Will it be another frightful Friday? Finance Minister will keep fingers crossed

Will it be another frightful Friday? Finance Minister will keep fingers crossed

Despite these somewhat positive numbers, current economic indicators suggest the economy may still not be out of slumber; some improvement was seen in October and November but many high-frequency indicators showed negative growth in December

Union Finance Minister Nirmala Sitharaman
Manoj Sharma
  • New Delhi,
  • Feb 27, 2020,
  • Updated Feb 27, 2020, 2:57 PM IST

GDP growth figures for December quarter will be announced on Friday evening.
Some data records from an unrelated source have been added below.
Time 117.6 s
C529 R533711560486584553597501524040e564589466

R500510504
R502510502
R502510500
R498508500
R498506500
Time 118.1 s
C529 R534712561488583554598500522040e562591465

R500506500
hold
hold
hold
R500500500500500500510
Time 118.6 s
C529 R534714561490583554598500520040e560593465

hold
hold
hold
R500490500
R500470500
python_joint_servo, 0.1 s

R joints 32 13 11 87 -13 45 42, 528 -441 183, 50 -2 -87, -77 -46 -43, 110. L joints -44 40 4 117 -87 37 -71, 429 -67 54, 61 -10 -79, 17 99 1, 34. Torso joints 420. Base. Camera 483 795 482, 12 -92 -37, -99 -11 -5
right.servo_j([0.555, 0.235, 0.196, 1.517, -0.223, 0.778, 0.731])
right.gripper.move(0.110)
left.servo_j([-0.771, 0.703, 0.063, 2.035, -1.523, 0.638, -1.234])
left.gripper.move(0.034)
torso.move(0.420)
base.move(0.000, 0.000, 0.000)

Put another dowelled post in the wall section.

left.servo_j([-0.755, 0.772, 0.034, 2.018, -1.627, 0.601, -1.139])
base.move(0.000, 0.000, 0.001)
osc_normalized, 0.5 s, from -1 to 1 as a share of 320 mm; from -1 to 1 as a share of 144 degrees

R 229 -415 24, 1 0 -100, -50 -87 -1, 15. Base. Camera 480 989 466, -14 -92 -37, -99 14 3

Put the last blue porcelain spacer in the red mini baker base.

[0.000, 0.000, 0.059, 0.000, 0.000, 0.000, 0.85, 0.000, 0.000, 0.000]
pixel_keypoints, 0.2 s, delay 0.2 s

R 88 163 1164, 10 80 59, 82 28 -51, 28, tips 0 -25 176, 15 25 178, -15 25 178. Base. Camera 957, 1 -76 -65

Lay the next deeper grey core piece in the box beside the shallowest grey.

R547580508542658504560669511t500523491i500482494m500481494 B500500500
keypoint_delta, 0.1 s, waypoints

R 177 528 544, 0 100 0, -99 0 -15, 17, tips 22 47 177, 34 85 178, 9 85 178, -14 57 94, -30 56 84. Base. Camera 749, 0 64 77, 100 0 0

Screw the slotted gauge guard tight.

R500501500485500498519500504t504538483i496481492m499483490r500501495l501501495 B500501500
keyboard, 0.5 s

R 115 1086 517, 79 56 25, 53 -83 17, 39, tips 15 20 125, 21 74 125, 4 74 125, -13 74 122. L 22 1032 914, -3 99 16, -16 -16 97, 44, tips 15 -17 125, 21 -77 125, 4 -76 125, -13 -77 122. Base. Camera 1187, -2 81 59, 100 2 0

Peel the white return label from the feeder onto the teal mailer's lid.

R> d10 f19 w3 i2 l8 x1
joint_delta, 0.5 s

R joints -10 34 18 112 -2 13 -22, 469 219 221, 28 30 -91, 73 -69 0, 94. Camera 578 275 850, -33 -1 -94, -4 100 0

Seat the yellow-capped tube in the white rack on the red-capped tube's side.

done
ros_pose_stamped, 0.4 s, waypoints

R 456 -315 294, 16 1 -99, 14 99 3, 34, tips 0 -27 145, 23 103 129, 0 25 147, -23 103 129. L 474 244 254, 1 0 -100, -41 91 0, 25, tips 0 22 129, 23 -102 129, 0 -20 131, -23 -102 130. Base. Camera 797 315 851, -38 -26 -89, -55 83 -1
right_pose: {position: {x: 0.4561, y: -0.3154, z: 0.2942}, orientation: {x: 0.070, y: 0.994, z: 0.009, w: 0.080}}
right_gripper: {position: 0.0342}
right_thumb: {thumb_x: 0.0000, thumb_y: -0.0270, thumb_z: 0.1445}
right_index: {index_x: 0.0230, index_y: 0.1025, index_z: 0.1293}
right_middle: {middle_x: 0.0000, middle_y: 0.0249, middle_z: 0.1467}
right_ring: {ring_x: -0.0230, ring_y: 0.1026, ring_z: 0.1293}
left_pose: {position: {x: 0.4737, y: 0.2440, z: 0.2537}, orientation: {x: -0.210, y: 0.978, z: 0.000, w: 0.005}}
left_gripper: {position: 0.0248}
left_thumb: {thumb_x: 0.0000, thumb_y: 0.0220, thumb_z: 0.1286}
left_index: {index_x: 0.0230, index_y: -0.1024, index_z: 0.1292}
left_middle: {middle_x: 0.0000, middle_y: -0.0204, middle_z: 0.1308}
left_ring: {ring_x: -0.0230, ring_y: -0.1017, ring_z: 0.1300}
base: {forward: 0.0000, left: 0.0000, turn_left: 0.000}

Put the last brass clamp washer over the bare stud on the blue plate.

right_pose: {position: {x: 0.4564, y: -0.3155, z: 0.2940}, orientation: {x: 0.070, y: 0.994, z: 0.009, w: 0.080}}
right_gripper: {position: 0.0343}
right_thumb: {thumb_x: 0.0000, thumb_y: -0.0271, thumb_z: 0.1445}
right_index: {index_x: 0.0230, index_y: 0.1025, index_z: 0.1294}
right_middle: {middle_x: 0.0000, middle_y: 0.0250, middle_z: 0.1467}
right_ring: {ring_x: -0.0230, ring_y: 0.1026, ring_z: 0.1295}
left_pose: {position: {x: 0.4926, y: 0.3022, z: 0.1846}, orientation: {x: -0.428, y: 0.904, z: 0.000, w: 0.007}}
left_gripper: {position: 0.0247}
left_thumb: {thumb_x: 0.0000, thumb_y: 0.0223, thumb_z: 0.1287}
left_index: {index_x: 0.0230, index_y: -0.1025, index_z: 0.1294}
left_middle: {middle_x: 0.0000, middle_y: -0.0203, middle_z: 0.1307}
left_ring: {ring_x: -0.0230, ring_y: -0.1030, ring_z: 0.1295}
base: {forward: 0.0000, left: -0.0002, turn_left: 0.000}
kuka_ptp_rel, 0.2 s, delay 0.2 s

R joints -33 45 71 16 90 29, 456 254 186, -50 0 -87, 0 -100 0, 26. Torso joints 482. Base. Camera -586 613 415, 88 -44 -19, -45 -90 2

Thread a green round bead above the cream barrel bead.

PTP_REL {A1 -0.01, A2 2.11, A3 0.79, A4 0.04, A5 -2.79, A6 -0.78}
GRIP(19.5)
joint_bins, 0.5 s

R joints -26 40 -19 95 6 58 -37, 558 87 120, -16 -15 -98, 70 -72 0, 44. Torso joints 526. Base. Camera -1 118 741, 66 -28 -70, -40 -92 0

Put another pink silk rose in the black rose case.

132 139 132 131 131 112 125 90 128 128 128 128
Economists remain divided if the Indian economy will rebound or the slowdown will get worse in Q3. Many estimates point towards a modest pick-up in the third quarter. However, predictions in the previous quarters have proved wrong.

So far, all forecasts fall in the range of 4.3-5 per cent. State Bank of India Ecowrap's latest report suggests India's GDP growth will remain flat at over six years low of 4.5 per cent in Q3 of FY20. The agency, however, revised its FY20 growth estimate to 4.7 per cent from the earlier estimate of 4.6 per cent.

DBS Bank pegs the December quarter growth at 4.4 per cent and GVA at 4.3 per cent on the back of restocking demand, coupled with stabilising corporate earnings. Other forecasts by major banks and rating agencies for the third quarter include 4.5 per cent by YES Bank; 4.5 per cent by Kotak Bank; 4.8 per cent by HDFC bank; 4.6 per cent by IDFC First Bank; 4.5 per cent by CARE Ratings; and 5.1 per cent by CRISIL.

Also read: India Ratings projects country's FY21 GDP growth at 5.5%

Despite these somewhat positive numbers, current economic indicators suggest the economy may still not be out of slumber. Some improvement was seen in October and November but many high-frequency indicators showed negative growth in December. IIP-consumer goods, core sectors and automobile sales and exports figures have remained in the red.

Industrial Production (IIP) for December 2019 shows the factory output falling 0.3 per cent. The retail inflation for the month worsened to 7.59 per cent in January 2020. This is the highest rate of inflation since May 2014, when it was 8.33 per cent.

This is also the second month that inflation has remained above the upper limit of 6 per cent set by Reserve Bank of India (RBI). Other indicators like mining, manufacturing, electricity, primary goods showed slight improvement but capital goods, infrastructure goods and consumer durables declined between 2.6 to 12.3 per cent, according to the Ministry of Statistics and Programme Implementation's data from April-December period of the current fiscal.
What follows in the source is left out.